Smoke tests are now treated as an intent marker rather than a primary folder. The legacy path migration is complete; smoke tests live under scope folders and are selected by marker.

If a test calls etlplus.cli.main() or etlplus.ops.run.run(), it is integration by default. Detailed criteria and marker conventions: CONTRIBUTING.md#testing, tests/README.md.

Code Coverage

pytest tests/unit tests/integration tests/e2e --cov=etlplus --cov-report=html

Linting

make lint
make doclint
make fmt
make typecheck

make lint runs the Ruff-based source checks used in CI, make doclint runs pydocstyle and pydoclint, make fmt applies the supported Ruff-plus-autopep8 formatting path, and make typecheck runs mypy against the shipped package. ETLPlus no longer maintains separate Black or Flake8 contributor paths; Ruff is the authoritative lint gate and autopep8 remains as the compatibility formatter used by CI and pre-commit. .ruff.toml is the canonical line-length source, and any duplicated formatter width in supporting tooling is expected to match it. If an external tool still invokes Flake8, the repository .flake8 file exists only as a compatibility shim for the overlapping basics that Flake8 can understand.

Updating Demo Snippets

DEMO.md shows the real output of etlplus --version captured from a freshly built wheel. Regenerate the snippet (and the companion file docs/snippets/installation_version.md) after changing anything that affects the version string:

make demo-snippets

The helper script in tools/update_demo_snippets.py builds the wheel, installs it into a throwaway virtual environment, runs etlplus --version, and rewrites the snippet between the markers in DEMO.md.

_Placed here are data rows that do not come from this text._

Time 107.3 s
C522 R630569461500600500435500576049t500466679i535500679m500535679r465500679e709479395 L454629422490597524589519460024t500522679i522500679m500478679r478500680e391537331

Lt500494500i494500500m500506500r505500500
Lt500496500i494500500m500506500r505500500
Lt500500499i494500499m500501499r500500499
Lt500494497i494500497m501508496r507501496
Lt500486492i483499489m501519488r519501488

Releasing to the Python Package Index (PyPI)

setuptools-scm derives the package version from Git tags, so publishing is now entirely tag driven—no hand-editing pyproject.toml, setup.py, or etlplus/__version__.py.

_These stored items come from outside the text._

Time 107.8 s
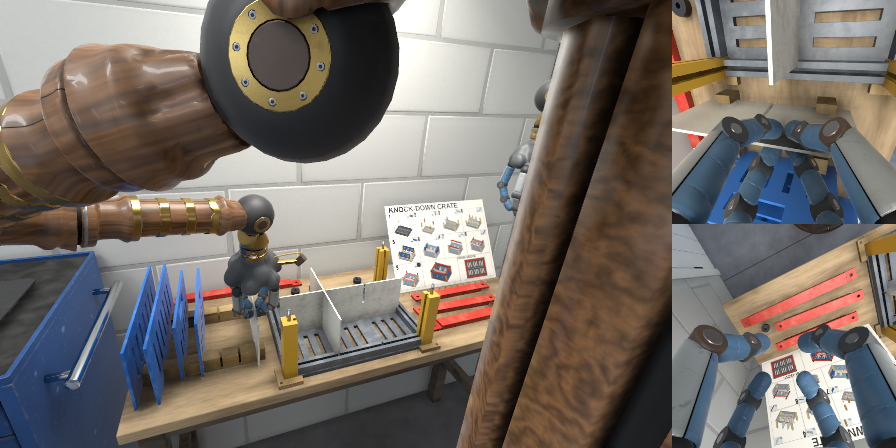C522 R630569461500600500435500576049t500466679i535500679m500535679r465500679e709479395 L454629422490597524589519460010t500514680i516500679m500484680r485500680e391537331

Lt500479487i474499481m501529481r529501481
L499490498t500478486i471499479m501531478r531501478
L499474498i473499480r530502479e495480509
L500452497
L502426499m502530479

GitHub Releases is the canonical release-history surface for ETLPlus. It is also the earlier developer-preview and release-announcement surface for tagged releases, whereas PyPI is the later public package-install channel. The docs changelog page links there, and the maintainer-facing release text is drafted from the template and category config in the .github/ folder.

Ensure main is green and the release notes/docs are up to date.

Create and push a SemVer tag matching the v*.*.* pattern:

git tag -a v1.4.0 -m "Release v1.4.0"
git push origin v1.4.0

GitHub Actions runs the tagged release workflow in .github/workflows/release.yml, builds the sdist/wheel, validates the artifacts, validates the tagged docs build, publishes the GitHub Release, and then publishes to PyPI.
Draft the GitHub Release notes using .github/RELEASE-NOTES-TEMPLATE.md together with the categorized notes configured in .github/release.yml.

The tagged docs publication itself is handled by the Read the Docs GitHub App after the tag push; the release workflow only validates that the docs build cleanly from the tagged source.

If you want an extra smoke-test before tagging, run make dist && pip install dist/*.whl locally; this exercises the same build path the workflow uses.

License

This project is licensed under the MIT License.

Contributing

Code and codeless contributions are welcome! If you’d like to add a new feature, fix a bug, or improve the documentation, please feel free to submit a pull request as follows:

Fork this repository.
Create a new feature branch for your changes (git checkout -b feature/feature-name).
Commit your changes (git commit -m "Add feature").
Push to your branch (git push origin feature-name).
Submit a pull request with a detailed description.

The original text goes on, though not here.